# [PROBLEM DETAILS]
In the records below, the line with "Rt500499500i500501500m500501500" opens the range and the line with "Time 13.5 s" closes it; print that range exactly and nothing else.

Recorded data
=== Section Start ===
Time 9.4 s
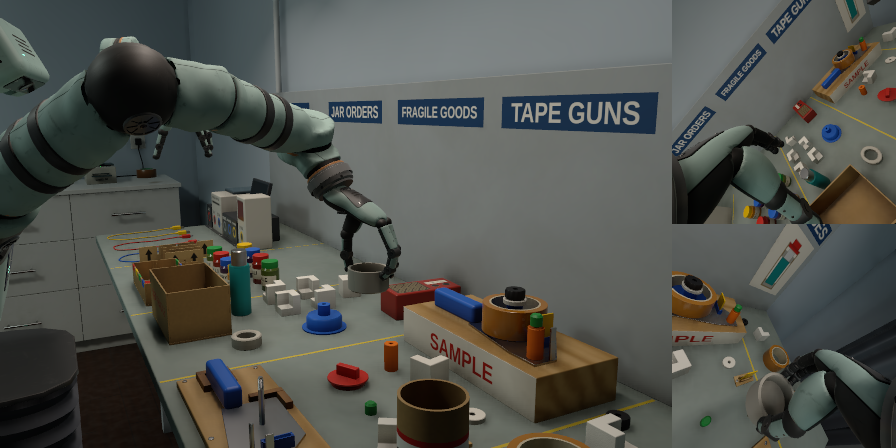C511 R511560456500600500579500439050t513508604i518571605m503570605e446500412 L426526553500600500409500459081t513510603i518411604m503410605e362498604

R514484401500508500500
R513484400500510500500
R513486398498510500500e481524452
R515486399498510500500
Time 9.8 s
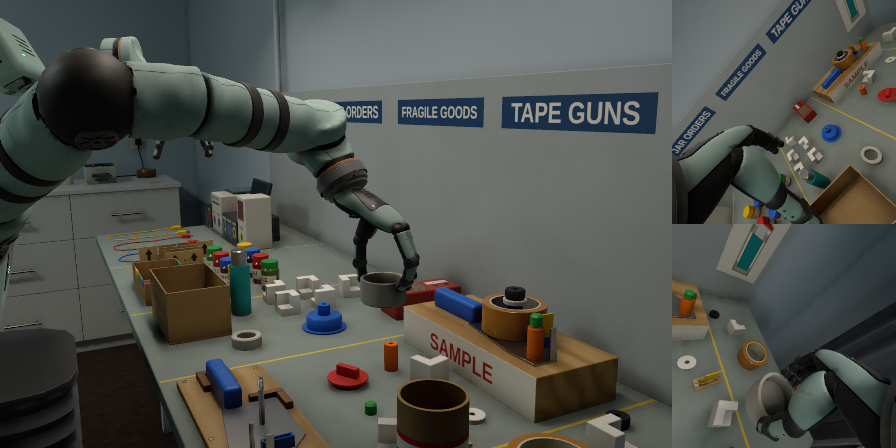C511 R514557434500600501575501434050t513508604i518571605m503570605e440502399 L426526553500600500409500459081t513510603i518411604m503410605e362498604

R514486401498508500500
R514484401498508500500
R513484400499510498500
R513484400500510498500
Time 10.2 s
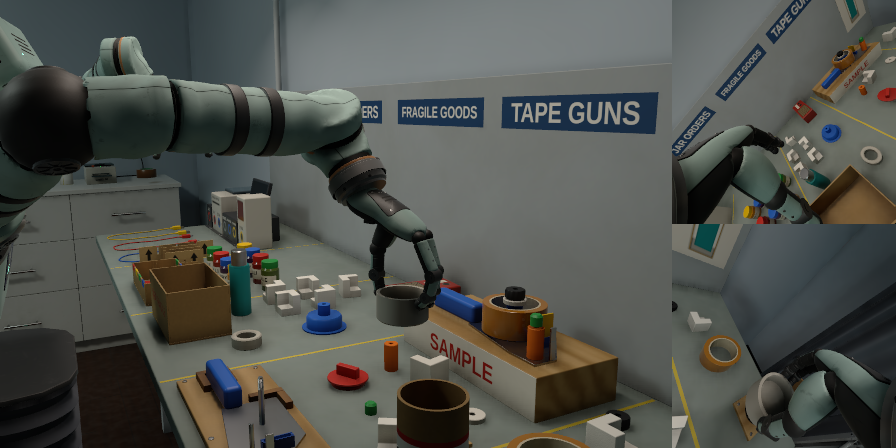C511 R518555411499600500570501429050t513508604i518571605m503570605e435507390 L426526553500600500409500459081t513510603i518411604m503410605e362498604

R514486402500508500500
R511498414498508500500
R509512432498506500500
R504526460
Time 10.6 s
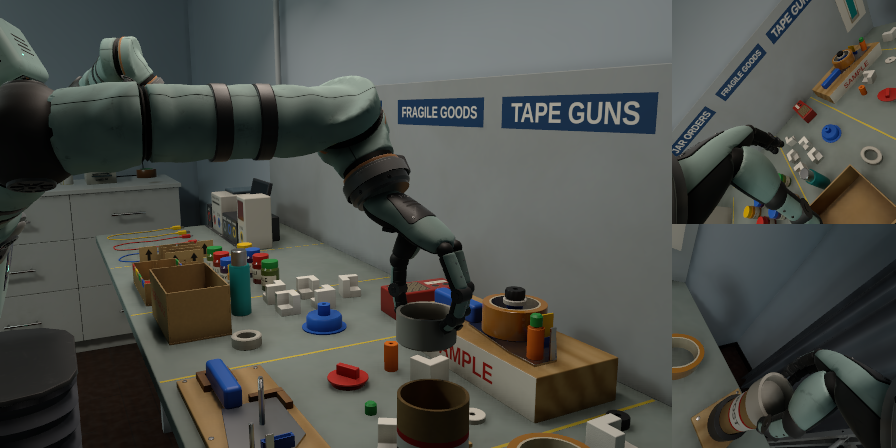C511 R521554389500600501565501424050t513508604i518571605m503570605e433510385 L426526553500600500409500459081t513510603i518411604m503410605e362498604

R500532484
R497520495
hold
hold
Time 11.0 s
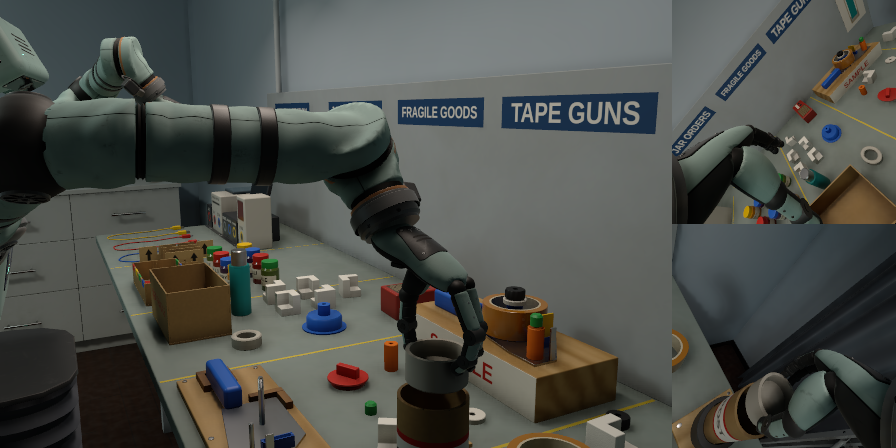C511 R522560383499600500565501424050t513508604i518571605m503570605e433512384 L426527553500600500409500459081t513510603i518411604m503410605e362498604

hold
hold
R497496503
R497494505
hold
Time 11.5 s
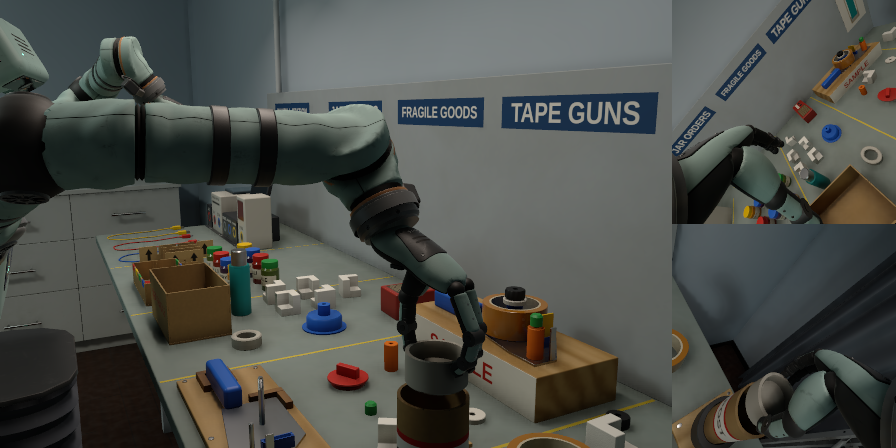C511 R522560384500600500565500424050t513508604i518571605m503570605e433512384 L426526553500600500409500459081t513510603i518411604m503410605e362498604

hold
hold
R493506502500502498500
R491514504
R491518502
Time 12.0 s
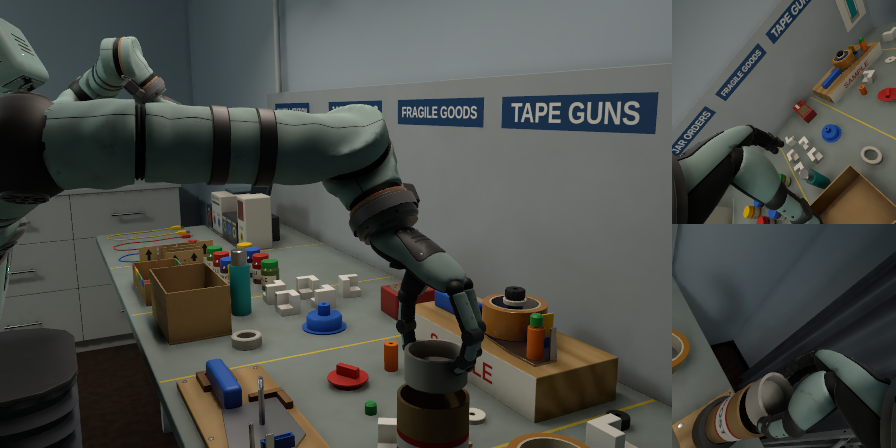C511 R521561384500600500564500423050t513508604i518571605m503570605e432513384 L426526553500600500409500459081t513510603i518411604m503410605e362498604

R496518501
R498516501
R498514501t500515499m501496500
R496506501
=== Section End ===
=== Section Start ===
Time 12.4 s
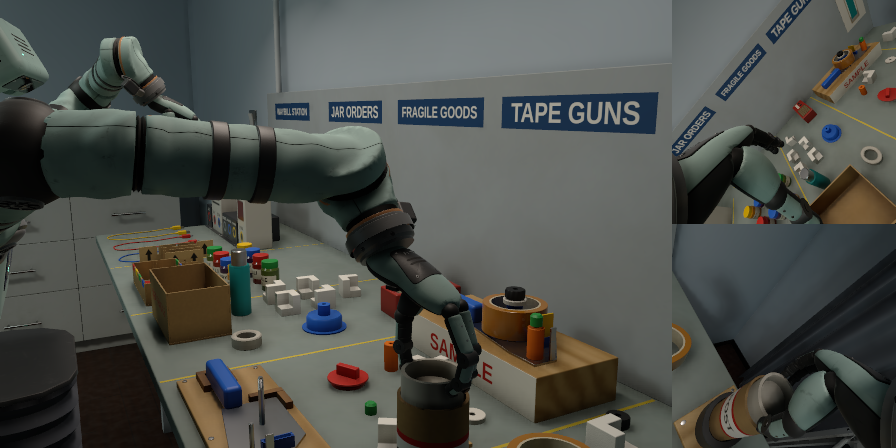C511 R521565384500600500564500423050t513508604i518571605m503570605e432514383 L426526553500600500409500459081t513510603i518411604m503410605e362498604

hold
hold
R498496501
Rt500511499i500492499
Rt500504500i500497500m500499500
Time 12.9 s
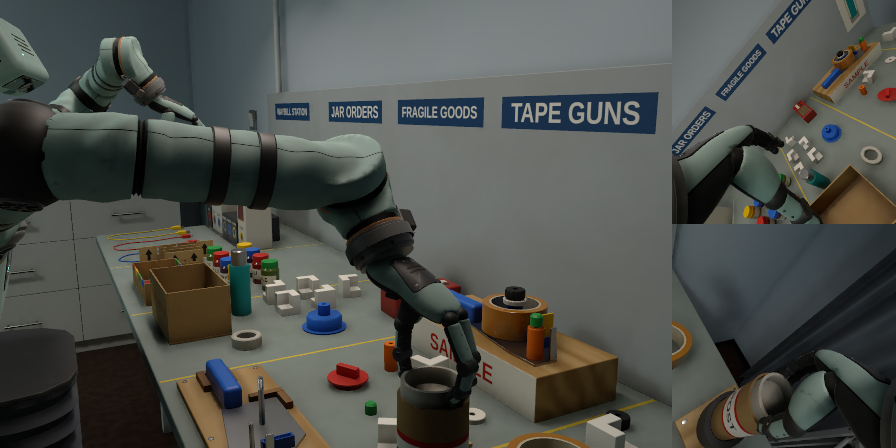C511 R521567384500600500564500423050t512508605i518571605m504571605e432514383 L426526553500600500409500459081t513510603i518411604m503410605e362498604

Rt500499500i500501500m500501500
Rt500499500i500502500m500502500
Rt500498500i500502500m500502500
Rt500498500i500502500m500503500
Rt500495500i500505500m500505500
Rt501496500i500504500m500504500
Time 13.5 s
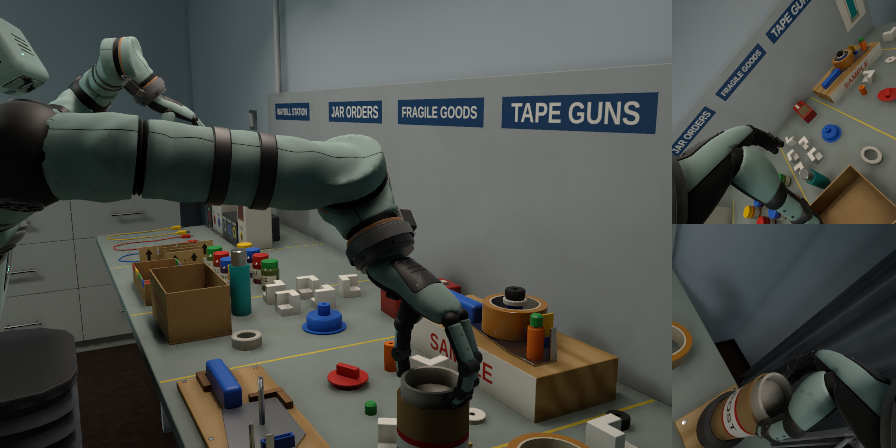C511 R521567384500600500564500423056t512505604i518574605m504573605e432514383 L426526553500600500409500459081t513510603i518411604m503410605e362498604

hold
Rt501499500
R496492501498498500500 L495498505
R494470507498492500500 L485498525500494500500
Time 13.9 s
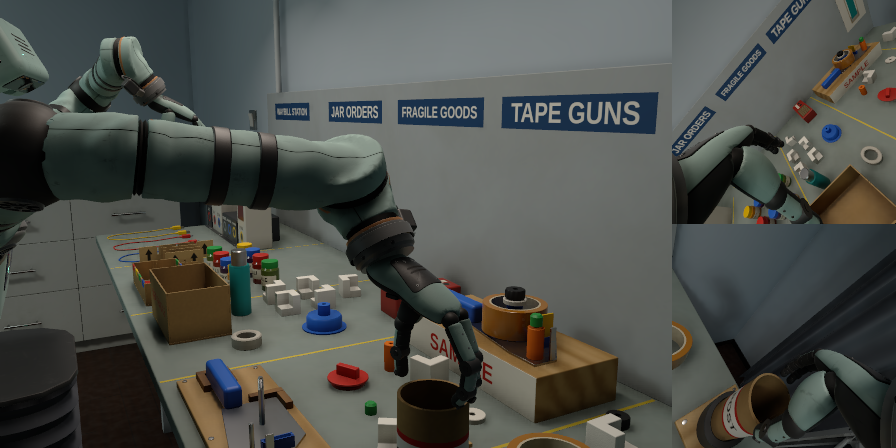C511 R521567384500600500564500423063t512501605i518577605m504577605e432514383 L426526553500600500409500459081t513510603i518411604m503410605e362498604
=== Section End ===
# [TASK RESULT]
Rt500499500i500501500m500501500
Rt500499500i500502500m500502500
Rt500498500i500502500m500502500
Rt500498500i500502500m500503500
Rt500495500i500505500m500505500
Rt501496500i500504500m500504500
Time 13.5 s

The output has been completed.